As Manager Validation within Teva’s Engineering & Maintenance (E&M) department, you will lead the end‑to‑end validation lifecycle of systems, equipment, utilities, and processes on-site. You will manage a team of 4 Validation Experts, guiding them through complex validation challenges in a dynamic, cross‑functional project environment.

We are seeking a structured, flexible leader with a strong background in pharmaceutical validation and managerial experience in a highly regulated setting.
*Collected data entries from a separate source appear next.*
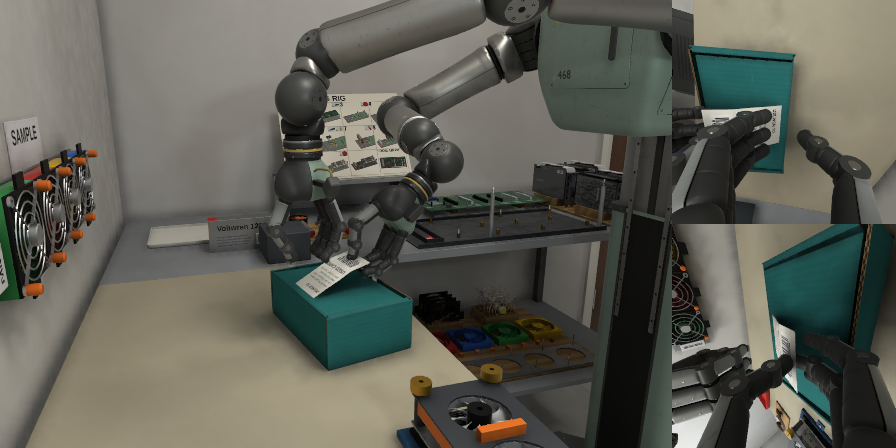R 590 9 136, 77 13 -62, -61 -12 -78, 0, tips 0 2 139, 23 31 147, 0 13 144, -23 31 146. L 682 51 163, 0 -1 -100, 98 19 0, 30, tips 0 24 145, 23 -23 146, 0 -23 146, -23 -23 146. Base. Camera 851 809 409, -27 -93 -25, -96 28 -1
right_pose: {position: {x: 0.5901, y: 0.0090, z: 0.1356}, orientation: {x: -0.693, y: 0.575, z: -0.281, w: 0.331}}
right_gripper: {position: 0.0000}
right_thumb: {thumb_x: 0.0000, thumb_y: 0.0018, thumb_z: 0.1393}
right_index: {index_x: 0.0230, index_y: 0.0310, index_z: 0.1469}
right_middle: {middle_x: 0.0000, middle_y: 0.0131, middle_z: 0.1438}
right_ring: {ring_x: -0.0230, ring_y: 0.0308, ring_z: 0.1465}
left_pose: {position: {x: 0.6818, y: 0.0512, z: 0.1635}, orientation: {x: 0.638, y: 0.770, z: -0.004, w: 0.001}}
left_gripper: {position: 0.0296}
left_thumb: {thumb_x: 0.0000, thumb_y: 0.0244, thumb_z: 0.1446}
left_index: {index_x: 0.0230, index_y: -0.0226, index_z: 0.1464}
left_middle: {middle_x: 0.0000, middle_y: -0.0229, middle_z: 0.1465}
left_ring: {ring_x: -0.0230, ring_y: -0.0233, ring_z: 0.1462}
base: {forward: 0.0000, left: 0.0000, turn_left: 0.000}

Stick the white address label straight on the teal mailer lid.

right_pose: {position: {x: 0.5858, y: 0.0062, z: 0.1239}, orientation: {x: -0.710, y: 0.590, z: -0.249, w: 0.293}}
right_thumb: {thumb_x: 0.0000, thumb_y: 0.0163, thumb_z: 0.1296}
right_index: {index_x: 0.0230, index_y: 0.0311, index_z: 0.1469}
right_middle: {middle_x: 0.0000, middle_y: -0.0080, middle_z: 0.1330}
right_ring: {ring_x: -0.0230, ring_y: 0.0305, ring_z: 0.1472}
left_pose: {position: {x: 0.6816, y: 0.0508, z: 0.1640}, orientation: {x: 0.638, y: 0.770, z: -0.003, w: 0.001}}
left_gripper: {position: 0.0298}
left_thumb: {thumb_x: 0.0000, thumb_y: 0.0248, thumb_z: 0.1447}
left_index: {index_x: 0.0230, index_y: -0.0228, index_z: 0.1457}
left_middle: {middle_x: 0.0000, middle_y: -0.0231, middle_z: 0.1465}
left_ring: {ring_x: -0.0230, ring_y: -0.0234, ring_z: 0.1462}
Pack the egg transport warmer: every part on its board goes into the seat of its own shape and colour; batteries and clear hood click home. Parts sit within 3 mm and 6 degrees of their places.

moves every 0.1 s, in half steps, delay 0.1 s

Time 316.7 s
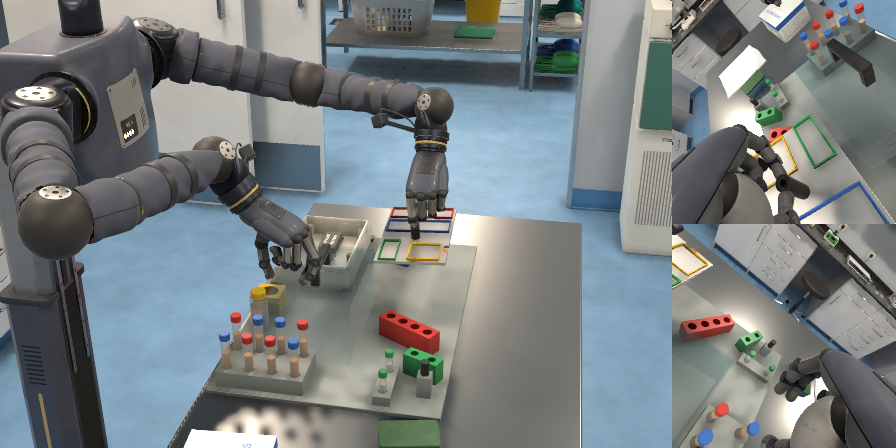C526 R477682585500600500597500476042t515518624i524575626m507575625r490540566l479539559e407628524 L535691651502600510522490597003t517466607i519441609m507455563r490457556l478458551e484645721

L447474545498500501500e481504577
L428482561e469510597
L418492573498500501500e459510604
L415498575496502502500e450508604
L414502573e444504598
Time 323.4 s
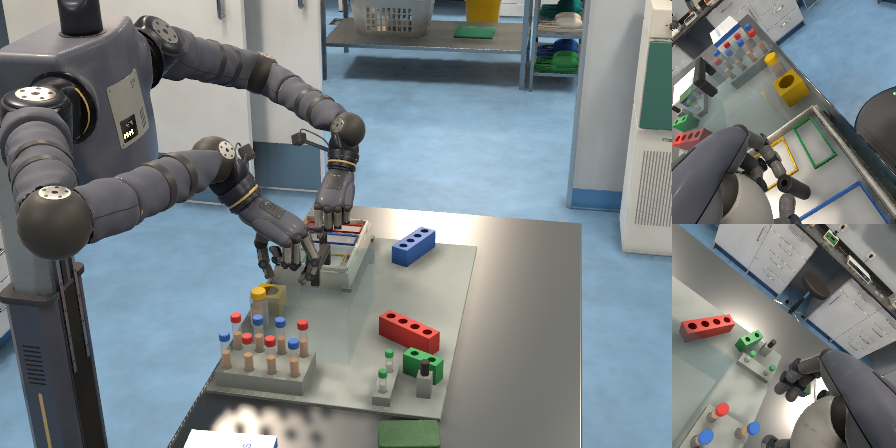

You will lead the full validation lifecycle, manage your team’s performance and development, ensure compliance with regulatory standards (GMP, FDA, EU, ISO), oversee validation documentation, and collaborate closely with cross‑functional departments to ensure smooth, timely, and compliant validation execution.

Your key activities include:

• Defining and executing departmental objectives and validation planning cycles.
• Maintaining training status, coaching your team, and ensuring effective communication.
• Reviewing, approving, and overseeing validation documentation (URS, DQ, IQ/OQ/PQ, protocols, reports, change controls).
• Ensuring adherence to GMP, FDA, EU, and ISO regulatory standards across validation activities.
• Managing deviations, supporting CAPA processes, and preparing for audits and inspections.
• Collaborating with Engineering, QA, QC, Production, and Regulatory to deliver aligned validation outcomes

• Academic degree (Bachelor’s or Master’s) in Life Sciences, Engineering, Pharmacy, or a related field.
• Proven expertise in equipment, system, process, or computer system validation in a regulated environment, ideally pharma or biotech.
• Minimum 5 years of relevant experience with demonstrated leadership.
• Strong understanding of GMP, validation principles, and regulatory frameworks such as FDA, EU, 21 CFR 820, and ISO standards.
• Excellent communication, analytical thinking, and problem-solving skills.
• Highly resourceful and capable of creating a positive, professional team culture.